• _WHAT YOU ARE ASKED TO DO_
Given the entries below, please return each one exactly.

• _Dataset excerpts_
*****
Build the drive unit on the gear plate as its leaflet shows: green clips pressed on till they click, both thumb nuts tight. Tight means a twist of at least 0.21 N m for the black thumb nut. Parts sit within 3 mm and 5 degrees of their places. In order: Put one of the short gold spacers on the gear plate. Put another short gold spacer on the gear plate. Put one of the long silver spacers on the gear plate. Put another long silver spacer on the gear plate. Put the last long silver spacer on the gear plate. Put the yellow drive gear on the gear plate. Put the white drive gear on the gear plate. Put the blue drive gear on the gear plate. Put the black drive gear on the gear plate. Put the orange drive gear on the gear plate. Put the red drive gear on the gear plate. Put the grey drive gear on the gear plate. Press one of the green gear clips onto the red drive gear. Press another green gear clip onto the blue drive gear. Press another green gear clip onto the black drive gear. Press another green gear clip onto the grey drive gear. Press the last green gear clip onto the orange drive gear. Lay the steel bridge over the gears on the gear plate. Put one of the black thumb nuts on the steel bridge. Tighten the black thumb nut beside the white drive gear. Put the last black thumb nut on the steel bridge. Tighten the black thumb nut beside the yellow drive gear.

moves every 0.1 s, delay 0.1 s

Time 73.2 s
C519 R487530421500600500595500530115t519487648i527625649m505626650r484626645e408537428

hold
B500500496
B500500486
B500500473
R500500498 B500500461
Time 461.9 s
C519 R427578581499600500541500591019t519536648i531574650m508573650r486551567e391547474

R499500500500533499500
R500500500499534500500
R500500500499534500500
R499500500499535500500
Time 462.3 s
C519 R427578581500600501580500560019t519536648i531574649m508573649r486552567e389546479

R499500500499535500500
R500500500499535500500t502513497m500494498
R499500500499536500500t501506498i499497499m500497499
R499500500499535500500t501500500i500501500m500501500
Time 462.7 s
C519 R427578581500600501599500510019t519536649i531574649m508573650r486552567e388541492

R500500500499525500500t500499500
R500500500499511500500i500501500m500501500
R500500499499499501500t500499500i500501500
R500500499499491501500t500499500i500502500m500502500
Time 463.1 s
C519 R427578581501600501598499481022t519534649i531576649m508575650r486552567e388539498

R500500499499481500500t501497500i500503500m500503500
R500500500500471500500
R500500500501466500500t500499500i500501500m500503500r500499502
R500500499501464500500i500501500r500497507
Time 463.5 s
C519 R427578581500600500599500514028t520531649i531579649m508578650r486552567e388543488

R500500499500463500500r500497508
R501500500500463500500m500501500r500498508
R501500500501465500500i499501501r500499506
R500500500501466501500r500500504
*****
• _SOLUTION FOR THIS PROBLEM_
Build the drive unit on the gear plate as its leaflet shows: green clips pressed on till they click, both thumb nuts tight. Tight means a twist of at least 0.21 N m for the black thumb nut. Parts sit within 3 mm and 5 degrees of their places. In order: Put one of the short gold spacers on the gear plate. Put another short gold spacer on the gear plate. Put one of the long silver spacers on the gear plate. Put another long silver spacer on the gear plate. Put the last long silver spacer on the gear plate. Put the yellow drive gear on the gear plate. Put the white drive gear on the gear plate. Put the blue drive gear on the gear plate. Put the black drive gear on the gear plate. Put the orange drive gear on the gear plate. Put the red drive gear on the gear plate. Put the grey drive gear on the gear plate. Press one of the green gear clips onto the red drive gear. Press another green gear clip onto the blue drive gear. Press another green gear clip onto the black drive gear. Press another green gear clip onto the grey drive gear. Press the last green gear clip onto the orange drive gear. Lay the steel bridge over the gears on the gear plate. Put one of the black thumb nuts on the steel bridge. Tighten the black thumb nut beside the white drive gear. Put the last black thumb nut on the steel bridge. Tighten the black thumb nut beside the yellow drive gear.

moves every 0.1 s, delay 0.1 s

Time 73.2 s
C519 R487530421500600500595500530115t519487648i527625649m505626650r484626645e408537428

hold
B500500496
B500500486
B500500473
R500500498 B500500461
Time 461.9 s
C519 R427578581499600500541500591019t519536648i531574650m508573650r486551567e391547474

R499500500500533499500
R500500500499534500500
R500500500499534500500
R499500500499535500500
Time 462.3 s
C519 R427578581500600501580500560019t519536648i531574649m508573649r486552567e389546479

R499500500499535500500
R500500500499535500500t502513497m500494498
R499500500499536500500t501506498i499497499m500497499
R499500500499535500500t501500500i500501500m500501500
Time 462.7 s
C519 R427578581500600501599500510019t519536649i531574649m508573650r486552567e388541492

R500500500499525500500t500499500
R500500500499511500500i500501500m500501500
R500500499499499501500t500499500i500501500
R500500499499491501500t500499500i500502500m500502500
Time 463.1 s
C519 R427578581501600501598499481022t519534649i531576649m508575650r486552567e388539498

R500500499499481500500t501497500i500503500m500503500
R500500500500471500500
R500500500501466500500t500499500i500501500m500503500r500499502
R500500499501464500500i500501500r500497507
Time 463.5 s
C519 R427578581500600500599500514028t520531649i531579649m508578650r486552567e388543488

R500500499500463500500r500497508
R501500500500463500500m500501500r500498508
R501500500501465500500i499501501r500499506
R500500500501466501500r500500504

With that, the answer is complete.